En su sien repicaba un martillo y extendió una mano para apoyarse en la silla del anciano mientras el sudor le brotaba copiosamente por los poros. Una enfermedad del cerebro, había dicho la perra, pero quizás el chico tenía razón. Quizá la alopecia y los temblores se debían a una causa física. Fuera lo que fuese, estaba empeorando. Se agarró a la silla de cuero esperando a que se le pasara el mareo. No temía a nadie, pero el miedo al cáncer se retorcía entre sus tripas como una serpiente.
Dick Weldon no tenía el menor deseo de proteger a su esposa. Su hijo le había ofrecido vino -que rara vez bebía-, y eso había hecho que su beligerancia llegara a lo más alto, sobre todo después de que Belinda le contara los momentos más duros de su conversación telefónica con Prue, mientras Jack preparaba la comida.
– Lo siento, Dick -le dijo ella, pidiendo excusas con sinceridad-. Sé que no debí haber perdido los estribos, pero me enfurece que me acuse de mantener a Jack alejado de ella. Él es quien no quiere verla. Lo único que hago es intentar que haya paz… pero con poco éxito. -Suspiró-. Mira, sé que es algo que no quieres oír, pero la verdad es que Prue y yo nos odiamos mutuamente.
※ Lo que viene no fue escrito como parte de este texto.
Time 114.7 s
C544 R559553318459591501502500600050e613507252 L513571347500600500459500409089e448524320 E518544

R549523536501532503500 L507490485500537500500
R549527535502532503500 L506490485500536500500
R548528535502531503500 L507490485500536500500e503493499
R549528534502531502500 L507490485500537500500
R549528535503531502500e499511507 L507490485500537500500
Es un choque de personalidades. No puedo soportar su rutina de señora pija, y ella no soporta que yo crea que todo el mundo es igual. Ella quería una nuera de la que pudiera sentirse orgullosa… y no una campesina paleta que ni siquiera puede tener hijos.
Dick vio el brillo de las lágrimas en sus ojos y la rabia que sentía hacia su esposa se incrementó.
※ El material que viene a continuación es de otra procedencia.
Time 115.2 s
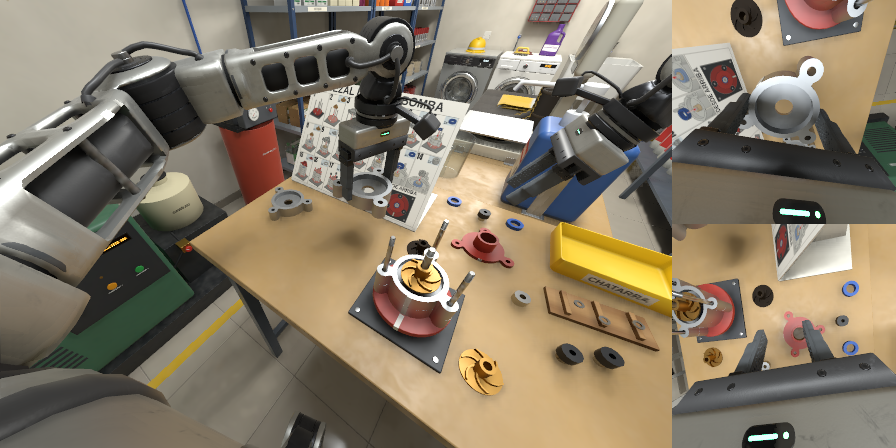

– Es cuestión de tiempo -dijo con brusquedad, tomando la mano de Belinda entre las suyas y dándole unas torpes palmadas-. Una vez, cuando todavía me ocupaba del negocio de la leche, tenía un par de vacas. Les costó mucho quedarse preñadas, pero al final lo lograron. Le dije al veterinario que no les introducía el aparato con la suficiente profundidad… fue un placer verlo cuando metió el brazo hasta el codo.
Belinda emitió un sonido mitad risa, mitad sollozo.